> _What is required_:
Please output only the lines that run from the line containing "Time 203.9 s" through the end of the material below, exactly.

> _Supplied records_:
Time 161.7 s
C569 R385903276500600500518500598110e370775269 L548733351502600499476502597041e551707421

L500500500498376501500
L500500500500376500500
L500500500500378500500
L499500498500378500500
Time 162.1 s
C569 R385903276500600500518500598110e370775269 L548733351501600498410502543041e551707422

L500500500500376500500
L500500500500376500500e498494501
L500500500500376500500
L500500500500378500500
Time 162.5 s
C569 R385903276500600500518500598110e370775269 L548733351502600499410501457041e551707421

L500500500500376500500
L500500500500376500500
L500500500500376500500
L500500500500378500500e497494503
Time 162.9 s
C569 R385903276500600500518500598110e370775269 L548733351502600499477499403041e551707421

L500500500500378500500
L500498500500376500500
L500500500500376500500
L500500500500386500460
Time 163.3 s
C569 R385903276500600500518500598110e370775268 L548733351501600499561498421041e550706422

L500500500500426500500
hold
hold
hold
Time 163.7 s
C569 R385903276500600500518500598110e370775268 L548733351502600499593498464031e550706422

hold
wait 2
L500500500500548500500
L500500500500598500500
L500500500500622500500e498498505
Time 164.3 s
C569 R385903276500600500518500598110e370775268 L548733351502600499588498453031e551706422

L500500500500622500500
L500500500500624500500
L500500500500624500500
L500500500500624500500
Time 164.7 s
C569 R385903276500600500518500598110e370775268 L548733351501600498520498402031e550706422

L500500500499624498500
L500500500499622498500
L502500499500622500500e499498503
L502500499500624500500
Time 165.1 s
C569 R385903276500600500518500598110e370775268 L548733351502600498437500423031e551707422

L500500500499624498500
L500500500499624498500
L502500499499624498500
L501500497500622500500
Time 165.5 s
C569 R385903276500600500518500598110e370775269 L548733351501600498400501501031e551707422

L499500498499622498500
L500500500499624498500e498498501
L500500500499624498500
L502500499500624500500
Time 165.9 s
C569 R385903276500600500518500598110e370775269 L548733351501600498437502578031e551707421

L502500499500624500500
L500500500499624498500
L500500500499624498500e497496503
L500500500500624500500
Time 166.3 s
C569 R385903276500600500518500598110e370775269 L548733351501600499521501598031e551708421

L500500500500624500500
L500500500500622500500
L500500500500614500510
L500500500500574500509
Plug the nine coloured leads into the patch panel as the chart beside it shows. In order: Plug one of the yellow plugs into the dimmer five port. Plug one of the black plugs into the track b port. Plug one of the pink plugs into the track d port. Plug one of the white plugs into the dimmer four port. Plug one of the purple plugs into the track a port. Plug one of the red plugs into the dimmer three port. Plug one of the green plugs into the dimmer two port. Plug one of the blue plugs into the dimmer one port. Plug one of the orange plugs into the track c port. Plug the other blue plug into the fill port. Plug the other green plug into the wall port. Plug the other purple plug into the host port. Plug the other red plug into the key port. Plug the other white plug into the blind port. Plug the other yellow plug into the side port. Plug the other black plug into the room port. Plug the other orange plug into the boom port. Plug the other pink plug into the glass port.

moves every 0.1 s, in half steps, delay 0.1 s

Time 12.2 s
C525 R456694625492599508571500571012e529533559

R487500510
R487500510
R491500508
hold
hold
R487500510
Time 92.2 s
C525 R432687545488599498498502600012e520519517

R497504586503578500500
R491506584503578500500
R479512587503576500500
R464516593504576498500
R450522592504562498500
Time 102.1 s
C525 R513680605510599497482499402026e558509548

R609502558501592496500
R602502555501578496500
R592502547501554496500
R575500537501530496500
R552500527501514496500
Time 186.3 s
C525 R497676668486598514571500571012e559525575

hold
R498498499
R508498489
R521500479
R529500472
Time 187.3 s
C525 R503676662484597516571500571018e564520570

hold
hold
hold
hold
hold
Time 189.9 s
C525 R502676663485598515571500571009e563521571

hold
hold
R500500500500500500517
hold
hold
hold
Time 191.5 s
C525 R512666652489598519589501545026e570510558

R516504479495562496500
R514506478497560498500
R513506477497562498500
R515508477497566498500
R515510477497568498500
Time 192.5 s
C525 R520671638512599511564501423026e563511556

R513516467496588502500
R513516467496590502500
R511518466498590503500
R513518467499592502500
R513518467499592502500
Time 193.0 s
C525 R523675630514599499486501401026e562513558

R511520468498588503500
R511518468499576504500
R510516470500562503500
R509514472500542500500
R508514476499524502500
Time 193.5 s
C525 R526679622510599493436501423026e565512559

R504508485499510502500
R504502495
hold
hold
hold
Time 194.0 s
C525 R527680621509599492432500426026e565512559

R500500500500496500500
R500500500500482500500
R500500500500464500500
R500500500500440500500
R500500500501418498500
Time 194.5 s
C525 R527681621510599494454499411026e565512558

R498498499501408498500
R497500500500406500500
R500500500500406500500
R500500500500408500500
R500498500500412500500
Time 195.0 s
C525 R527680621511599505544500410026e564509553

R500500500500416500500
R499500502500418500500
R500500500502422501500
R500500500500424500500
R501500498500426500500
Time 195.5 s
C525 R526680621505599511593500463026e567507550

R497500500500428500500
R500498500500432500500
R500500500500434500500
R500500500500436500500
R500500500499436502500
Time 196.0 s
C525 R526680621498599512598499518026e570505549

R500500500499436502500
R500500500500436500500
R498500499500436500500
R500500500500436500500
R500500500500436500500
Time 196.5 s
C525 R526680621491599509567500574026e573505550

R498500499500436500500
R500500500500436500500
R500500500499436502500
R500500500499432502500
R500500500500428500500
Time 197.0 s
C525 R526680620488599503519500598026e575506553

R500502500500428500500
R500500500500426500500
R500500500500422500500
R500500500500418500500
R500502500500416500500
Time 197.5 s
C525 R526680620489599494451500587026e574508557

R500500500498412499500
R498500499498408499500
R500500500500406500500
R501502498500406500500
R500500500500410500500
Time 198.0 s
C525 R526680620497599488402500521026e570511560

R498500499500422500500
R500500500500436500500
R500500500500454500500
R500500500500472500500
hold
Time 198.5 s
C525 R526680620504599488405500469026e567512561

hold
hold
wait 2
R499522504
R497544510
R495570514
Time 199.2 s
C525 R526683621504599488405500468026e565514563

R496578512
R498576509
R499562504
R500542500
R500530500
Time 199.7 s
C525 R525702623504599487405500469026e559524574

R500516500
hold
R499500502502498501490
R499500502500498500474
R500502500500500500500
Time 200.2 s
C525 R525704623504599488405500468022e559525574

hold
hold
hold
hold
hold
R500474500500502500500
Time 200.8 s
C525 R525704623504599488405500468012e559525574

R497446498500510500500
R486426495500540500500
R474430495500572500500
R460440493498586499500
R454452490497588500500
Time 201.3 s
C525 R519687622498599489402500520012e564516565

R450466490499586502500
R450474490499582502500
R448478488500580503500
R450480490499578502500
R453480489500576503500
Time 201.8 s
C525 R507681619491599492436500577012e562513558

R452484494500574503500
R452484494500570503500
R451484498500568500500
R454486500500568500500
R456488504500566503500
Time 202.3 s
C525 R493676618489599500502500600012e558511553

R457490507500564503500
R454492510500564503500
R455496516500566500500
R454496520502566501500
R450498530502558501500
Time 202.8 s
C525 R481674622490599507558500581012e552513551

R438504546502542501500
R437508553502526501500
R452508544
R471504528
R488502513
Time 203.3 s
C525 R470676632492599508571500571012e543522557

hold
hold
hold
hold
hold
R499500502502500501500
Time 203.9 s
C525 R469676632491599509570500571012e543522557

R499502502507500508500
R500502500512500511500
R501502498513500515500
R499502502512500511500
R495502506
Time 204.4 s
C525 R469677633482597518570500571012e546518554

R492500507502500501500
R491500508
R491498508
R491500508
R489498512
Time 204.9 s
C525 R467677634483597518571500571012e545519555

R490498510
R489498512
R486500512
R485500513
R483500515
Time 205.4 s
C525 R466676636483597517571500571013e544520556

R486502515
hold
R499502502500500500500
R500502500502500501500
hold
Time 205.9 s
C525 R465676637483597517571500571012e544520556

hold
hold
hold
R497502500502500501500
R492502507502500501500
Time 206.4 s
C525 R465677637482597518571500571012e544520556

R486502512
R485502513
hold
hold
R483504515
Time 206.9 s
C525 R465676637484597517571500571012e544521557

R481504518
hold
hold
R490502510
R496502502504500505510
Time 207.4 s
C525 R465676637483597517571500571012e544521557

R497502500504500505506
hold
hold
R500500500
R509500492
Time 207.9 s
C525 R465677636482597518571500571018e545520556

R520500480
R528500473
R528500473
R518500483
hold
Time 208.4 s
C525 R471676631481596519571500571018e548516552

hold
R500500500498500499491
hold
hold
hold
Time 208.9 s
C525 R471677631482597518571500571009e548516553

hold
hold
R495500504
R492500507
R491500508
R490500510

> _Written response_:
Time 203.9 s
C525 R469676632491599509570500571012e543522557

R499502502507500508500
R500502500512500511500
R501502498513500515500
R499502502512500511500
R495502506
Time 204.4 s
C525 R469677633482597518570500571012e546518554

R492500507502500501500
R491500508
R491498508
R491500508
R489498512
Time 204.9 s
C525 R467677634483597518571500571012e545519555

R490498510
R489498512
R486500512
R485500513
R483500515
Time 205.4 s
C525 R466676636483597517571500571013e544520556

R486502515
hold
R499502502500500500500
R500502500502500501500
hold
Time 205.9 s
C525 R465676637483597517571500571012e544520556

hold
hold
hold
R497502500502500501500
R492502507502500501500
Time 206.4 s
C525 R465677637482597518571500571012e544520556

R486502512
R485502513
hold
hold
R483504515
Time 206.9 s
C525 R465676637484597517571500571012e544521557

R481504518
hold
hold
R490502510
R496502502504500505510
Time 207.4 s
C525 R465676637483597517571500571012e544521557

R497502500504500505506
hold
hold
R500500500
R509500492
Time 207.9 s
C525 R465677636482597518571500571018e545520556

R520500480
R528500473
R528500473
R518500483
hold
Time 208.4 s
C525 R471676631481596519571500571018e548516552

hold
R500500500498500499491
hold
hold
hold
Time 208.9 s
C525 R471677631482597518571500571009e548516553

hold
hold
R495500504
R492500507
R491500508
R490500510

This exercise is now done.